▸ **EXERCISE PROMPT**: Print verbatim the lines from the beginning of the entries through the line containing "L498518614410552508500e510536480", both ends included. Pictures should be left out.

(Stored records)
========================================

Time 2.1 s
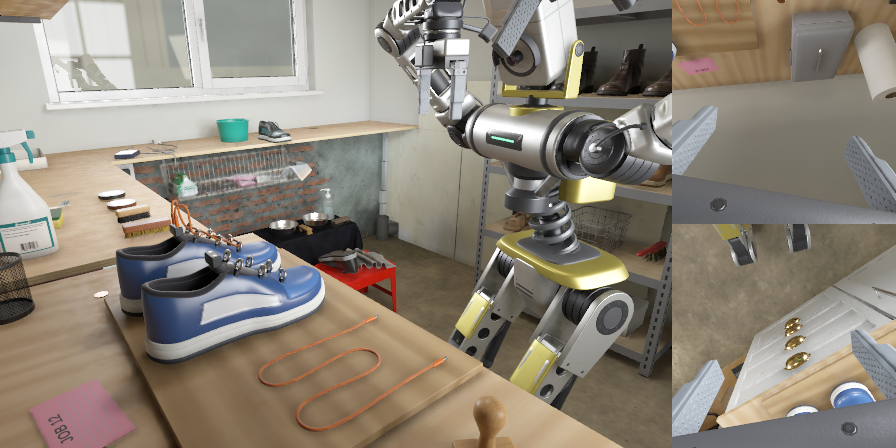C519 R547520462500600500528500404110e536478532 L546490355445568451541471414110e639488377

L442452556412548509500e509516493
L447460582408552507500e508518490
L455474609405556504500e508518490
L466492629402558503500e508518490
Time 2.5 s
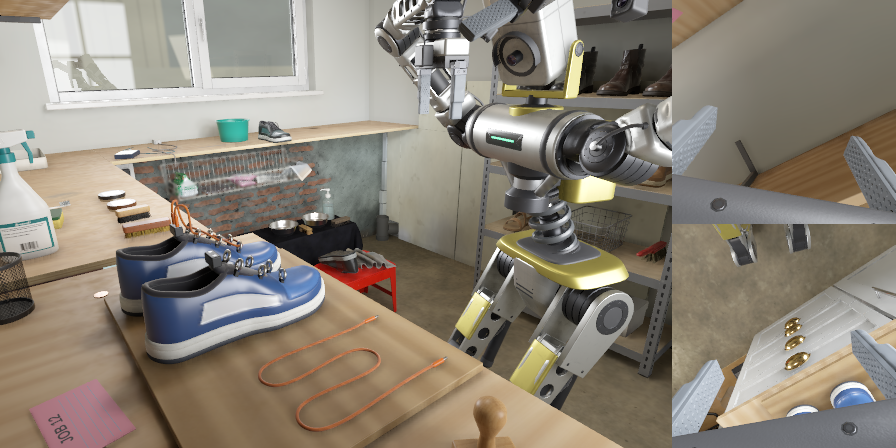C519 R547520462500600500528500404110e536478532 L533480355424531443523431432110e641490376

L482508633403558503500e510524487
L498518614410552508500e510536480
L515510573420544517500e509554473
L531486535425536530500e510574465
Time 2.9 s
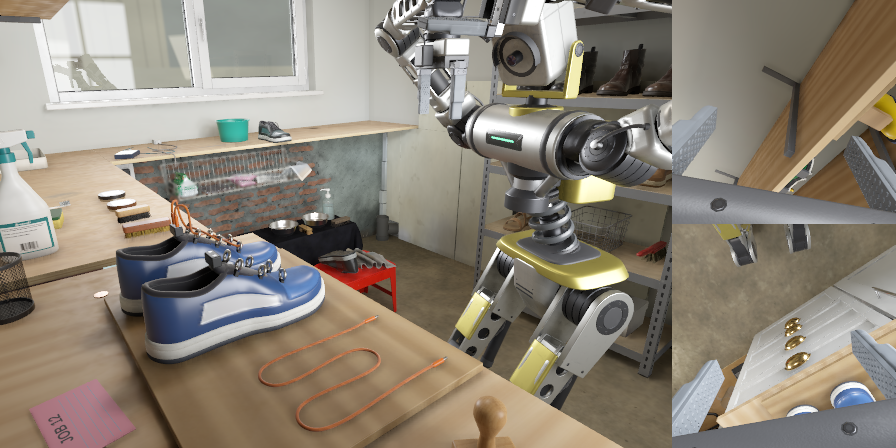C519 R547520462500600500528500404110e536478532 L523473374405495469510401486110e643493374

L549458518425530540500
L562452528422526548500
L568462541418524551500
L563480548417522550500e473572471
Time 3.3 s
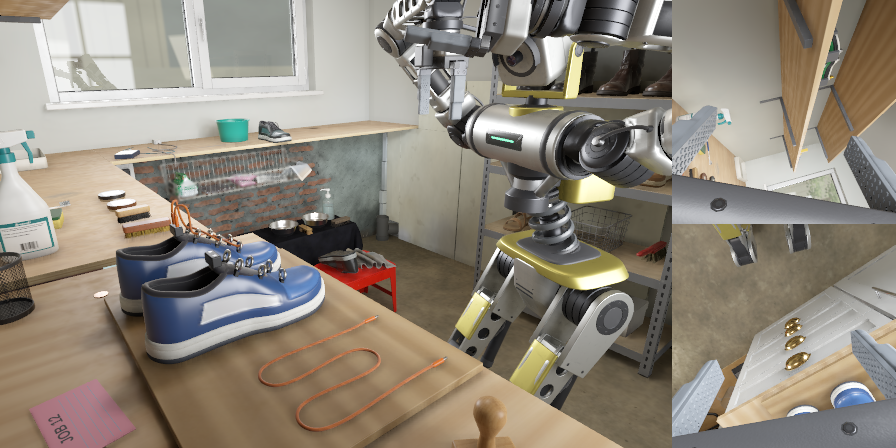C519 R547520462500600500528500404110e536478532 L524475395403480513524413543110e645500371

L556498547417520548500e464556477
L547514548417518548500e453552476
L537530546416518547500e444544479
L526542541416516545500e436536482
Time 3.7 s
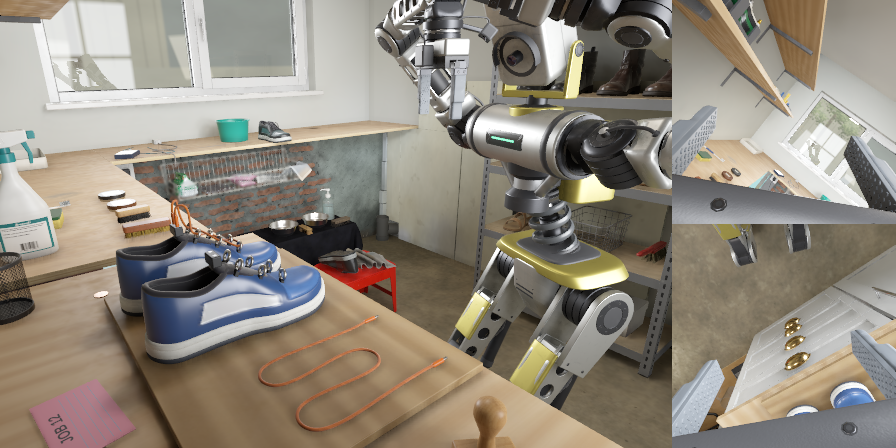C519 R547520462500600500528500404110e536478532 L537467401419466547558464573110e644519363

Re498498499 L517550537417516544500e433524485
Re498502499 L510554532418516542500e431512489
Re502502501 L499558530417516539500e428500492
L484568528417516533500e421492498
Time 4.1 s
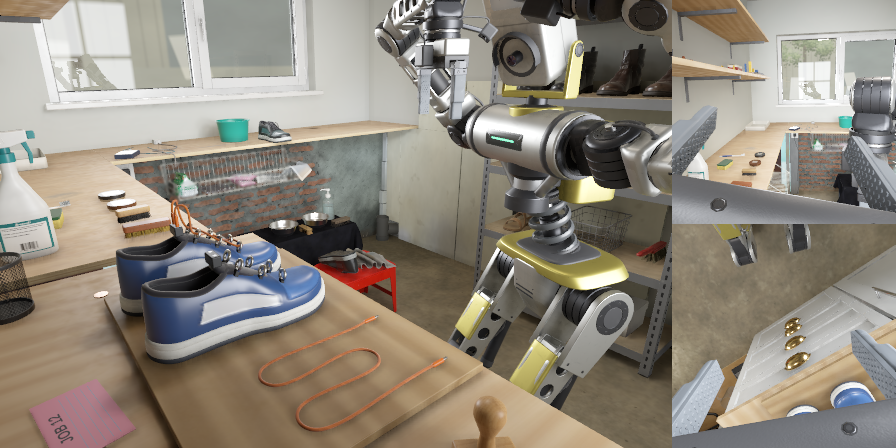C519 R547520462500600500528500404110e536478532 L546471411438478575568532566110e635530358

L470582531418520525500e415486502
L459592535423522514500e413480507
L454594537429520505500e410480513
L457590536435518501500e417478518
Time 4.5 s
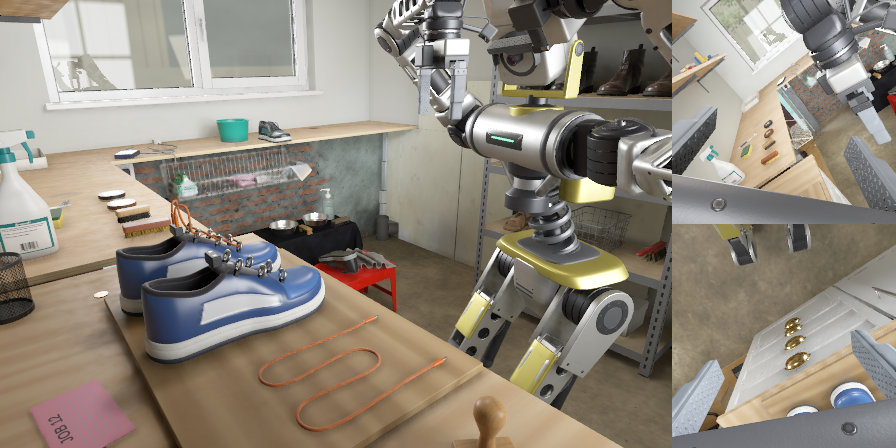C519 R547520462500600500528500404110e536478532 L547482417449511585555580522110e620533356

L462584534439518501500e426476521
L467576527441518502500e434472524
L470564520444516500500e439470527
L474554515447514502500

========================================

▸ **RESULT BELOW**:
Time 2.1 s
C519 R547520462500600500528500404110e536478532 L546490355445568451541471414110e639488377

L442452556412548509500e509516493
L447460582408552507500e508518490
L455474609405556504500e508518490
L466492629402558503500e508518490
Time 2.5 s
C519 R547520462500600500528500404110e536478532 L533480355424531443523431432110e641490376

L482508633403558503500e510524487
L498518614410552508500e510536480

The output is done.